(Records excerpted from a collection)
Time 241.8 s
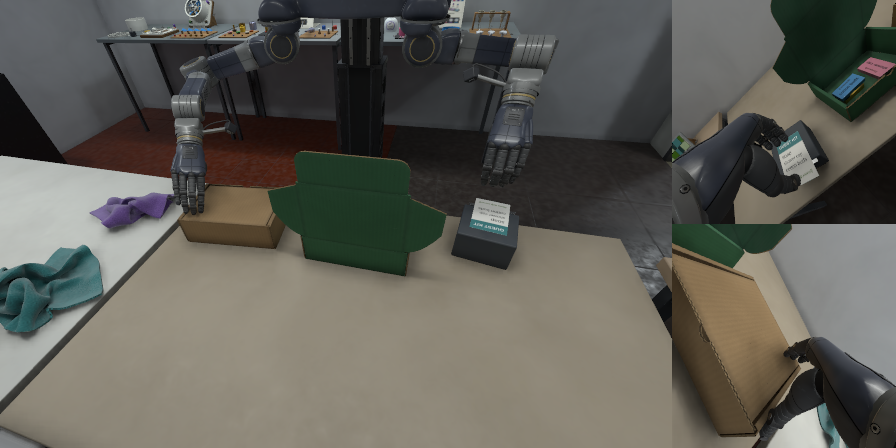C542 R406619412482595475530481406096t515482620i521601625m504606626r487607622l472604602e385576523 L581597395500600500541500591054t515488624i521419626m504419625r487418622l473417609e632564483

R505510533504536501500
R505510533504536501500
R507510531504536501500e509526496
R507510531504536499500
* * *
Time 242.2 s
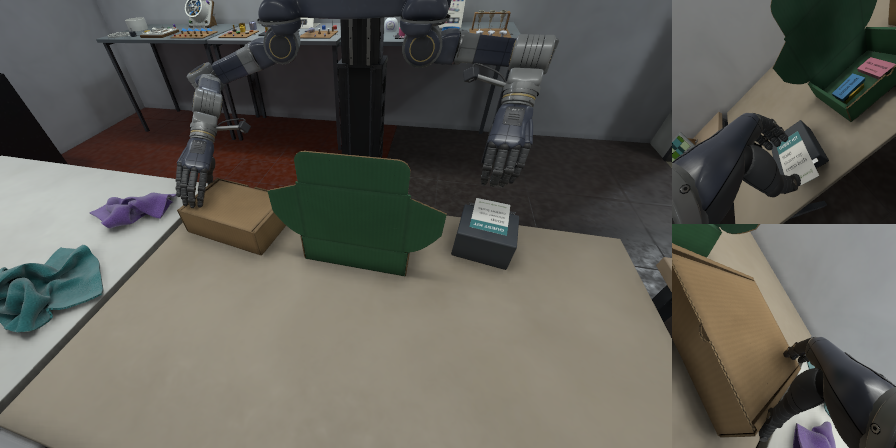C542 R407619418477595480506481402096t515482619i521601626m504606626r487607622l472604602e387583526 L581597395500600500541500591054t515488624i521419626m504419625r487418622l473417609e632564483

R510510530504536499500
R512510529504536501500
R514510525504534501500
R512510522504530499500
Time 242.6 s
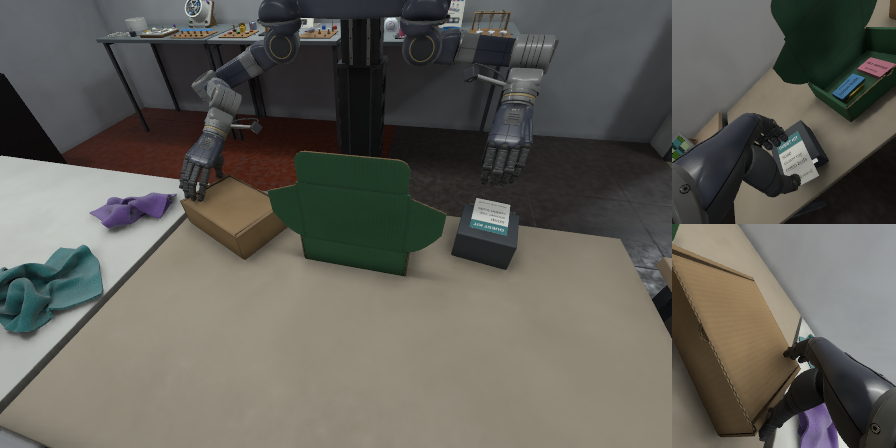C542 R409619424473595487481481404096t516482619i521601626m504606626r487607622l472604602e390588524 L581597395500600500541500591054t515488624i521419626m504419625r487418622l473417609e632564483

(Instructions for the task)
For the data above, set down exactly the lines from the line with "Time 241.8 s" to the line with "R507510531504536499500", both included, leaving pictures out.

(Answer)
Time 241.8 s
C542 R406619412482595475530481406096t515482620i521601625m504606626r487607622l472604602e385576523 L581597395500600500541500591054t515488624i521419626m504419625r487418622l473417609e632564483

R505510533504536501500
R505510533504536501500
R507510531504536501500e509526496
R507510531504536499500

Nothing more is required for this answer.